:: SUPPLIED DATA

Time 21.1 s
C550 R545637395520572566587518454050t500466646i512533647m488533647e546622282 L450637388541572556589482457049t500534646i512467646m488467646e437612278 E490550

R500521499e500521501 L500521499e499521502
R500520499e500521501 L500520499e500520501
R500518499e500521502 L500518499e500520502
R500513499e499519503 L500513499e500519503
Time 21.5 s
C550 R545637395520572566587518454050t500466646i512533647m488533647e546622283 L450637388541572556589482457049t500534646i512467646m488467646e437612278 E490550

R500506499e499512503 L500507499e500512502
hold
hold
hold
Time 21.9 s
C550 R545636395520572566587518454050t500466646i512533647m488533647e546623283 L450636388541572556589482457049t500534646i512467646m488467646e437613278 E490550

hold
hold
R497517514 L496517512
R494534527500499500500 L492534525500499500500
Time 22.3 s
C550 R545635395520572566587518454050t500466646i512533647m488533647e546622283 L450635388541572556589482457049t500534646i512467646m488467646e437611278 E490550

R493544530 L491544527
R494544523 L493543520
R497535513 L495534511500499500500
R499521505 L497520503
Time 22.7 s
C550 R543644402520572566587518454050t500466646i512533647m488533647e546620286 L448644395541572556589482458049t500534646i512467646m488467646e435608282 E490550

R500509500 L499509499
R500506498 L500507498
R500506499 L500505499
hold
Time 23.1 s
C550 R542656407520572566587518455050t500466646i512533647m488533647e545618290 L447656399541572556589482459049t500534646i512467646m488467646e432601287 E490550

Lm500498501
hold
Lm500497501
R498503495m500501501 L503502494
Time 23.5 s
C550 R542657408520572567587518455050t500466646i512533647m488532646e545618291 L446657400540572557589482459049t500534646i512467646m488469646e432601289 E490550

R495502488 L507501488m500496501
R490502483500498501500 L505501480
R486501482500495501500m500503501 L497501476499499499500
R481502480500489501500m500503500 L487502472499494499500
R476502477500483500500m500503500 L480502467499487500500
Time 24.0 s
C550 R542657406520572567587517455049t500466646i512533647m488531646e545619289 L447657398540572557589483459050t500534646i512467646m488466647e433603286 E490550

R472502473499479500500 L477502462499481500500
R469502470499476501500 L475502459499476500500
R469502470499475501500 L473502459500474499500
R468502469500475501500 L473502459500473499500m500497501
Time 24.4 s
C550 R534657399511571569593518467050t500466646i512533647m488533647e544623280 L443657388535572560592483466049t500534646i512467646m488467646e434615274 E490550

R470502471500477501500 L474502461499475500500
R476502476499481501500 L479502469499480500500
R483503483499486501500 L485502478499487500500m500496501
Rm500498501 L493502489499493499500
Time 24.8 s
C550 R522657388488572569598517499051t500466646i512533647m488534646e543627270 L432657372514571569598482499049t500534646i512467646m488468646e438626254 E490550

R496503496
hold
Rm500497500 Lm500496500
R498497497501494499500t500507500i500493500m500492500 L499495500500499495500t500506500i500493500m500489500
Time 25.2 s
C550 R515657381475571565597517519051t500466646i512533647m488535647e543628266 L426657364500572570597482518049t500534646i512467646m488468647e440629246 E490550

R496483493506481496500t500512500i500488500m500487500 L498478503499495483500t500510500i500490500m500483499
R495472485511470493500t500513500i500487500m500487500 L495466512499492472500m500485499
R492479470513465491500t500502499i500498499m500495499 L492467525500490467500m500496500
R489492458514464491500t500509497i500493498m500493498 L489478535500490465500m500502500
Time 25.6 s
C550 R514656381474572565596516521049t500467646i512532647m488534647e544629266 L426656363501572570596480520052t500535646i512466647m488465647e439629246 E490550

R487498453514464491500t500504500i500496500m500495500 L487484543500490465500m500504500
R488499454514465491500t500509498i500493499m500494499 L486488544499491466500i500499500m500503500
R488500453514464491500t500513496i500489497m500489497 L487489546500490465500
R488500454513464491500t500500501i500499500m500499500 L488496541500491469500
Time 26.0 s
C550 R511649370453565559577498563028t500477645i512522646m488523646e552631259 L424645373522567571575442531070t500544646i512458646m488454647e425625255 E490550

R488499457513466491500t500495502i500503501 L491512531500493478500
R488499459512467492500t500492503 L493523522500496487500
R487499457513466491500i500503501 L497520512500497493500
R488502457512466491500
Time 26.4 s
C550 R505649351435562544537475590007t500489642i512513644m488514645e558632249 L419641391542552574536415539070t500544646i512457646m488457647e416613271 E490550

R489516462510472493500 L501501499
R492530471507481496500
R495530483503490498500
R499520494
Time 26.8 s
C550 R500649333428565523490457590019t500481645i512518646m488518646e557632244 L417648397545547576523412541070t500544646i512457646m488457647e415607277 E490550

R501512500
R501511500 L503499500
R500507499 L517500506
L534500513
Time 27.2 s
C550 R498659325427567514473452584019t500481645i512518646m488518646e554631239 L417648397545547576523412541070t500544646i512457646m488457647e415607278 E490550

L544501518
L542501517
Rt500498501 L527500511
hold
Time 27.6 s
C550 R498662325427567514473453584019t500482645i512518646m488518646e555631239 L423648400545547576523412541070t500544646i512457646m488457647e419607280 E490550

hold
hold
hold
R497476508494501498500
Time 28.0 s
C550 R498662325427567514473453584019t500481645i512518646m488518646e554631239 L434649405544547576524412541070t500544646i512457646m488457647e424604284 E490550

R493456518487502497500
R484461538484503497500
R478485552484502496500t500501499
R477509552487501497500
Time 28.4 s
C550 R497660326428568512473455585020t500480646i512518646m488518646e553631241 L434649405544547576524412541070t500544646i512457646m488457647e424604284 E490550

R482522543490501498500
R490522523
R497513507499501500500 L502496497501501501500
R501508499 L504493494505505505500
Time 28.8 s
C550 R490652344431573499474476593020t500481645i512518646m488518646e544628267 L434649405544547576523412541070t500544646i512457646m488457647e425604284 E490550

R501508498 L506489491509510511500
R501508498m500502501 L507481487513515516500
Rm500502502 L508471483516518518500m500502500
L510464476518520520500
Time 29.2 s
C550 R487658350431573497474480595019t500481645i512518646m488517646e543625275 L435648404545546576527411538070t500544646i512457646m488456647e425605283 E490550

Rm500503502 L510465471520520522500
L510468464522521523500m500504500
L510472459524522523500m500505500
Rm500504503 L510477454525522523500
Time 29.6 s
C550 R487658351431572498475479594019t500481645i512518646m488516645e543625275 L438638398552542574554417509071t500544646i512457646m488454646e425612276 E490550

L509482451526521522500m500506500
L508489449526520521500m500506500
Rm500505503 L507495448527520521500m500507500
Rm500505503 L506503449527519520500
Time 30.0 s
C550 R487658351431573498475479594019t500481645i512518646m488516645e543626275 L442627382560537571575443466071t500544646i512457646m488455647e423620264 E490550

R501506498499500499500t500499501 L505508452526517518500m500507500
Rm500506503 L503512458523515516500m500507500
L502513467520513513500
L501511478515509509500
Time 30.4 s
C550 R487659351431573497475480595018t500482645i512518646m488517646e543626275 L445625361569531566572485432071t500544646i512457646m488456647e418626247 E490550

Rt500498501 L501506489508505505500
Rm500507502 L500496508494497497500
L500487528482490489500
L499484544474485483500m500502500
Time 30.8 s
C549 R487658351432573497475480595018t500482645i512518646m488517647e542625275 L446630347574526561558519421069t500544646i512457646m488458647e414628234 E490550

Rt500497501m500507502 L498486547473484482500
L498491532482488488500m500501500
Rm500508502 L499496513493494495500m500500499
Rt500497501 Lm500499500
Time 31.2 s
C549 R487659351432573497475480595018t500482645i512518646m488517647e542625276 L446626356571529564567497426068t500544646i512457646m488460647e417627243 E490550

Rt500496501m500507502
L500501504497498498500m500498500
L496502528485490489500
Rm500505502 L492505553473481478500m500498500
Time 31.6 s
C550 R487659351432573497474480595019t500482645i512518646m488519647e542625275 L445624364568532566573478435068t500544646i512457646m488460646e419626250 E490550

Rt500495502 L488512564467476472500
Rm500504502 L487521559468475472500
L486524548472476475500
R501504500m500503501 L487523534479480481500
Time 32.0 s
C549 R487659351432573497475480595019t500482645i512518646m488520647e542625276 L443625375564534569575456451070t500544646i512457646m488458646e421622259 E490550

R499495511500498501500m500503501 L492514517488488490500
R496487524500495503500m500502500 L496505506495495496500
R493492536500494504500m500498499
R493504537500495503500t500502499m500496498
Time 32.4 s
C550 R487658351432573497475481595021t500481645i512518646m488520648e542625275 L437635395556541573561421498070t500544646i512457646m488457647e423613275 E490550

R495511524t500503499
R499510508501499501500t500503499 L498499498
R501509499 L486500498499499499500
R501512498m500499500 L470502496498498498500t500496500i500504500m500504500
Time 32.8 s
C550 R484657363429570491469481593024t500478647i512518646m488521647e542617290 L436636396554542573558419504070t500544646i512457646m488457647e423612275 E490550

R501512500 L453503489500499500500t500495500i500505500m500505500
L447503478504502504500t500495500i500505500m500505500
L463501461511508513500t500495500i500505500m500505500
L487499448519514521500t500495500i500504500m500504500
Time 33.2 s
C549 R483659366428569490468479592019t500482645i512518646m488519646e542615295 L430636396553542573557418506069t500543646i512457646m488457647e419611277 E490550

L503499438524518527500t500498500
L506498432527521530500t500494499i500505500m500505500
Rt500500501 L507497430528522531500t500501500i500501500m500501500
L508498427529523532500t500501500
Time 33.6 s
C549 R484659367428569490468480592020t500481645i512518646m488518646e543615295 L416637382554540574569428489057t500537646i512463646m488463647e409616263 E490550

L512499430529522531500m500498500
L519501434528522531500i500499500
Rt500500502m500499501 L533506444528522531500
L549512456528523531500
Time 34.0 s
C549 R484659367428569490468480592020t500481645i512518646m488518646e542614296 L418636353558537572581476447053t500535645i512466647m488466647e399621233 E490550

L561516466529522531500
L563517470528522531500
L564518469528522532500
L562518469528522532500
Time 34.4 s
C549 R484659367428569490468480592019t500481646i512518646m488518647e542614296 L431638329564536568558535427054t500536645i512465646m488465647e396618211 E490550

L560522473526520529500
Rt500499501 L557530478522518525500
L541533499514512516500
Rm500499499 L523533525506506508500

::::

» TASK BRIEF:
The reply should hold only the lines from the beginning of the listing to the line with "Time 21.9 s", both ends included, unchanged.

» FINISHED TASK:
Time 21.1 s
C550 R545637395520572566587518454050t500466646i512533647m488533647e546622282 L450637388541572556589482457049t500534646i512467646m488467646e437612278 E490550

R500521499e500521501 L500521499e499521502
R500520499e500521501 L500520499e500520501
R500518499e500521502 L500518499e500520502
R500513499e499519503 L500513499e500519503
Time 21.5 s
C550 R545637395520572566587518454050t500466646i512533647m488533647e546622283 L450637388541572556589482457049t500534646i512467646m488467646e437612278 E490550

R500506499e499512503 L500507499e500512502
hold
hold
hold
Time 21.9 s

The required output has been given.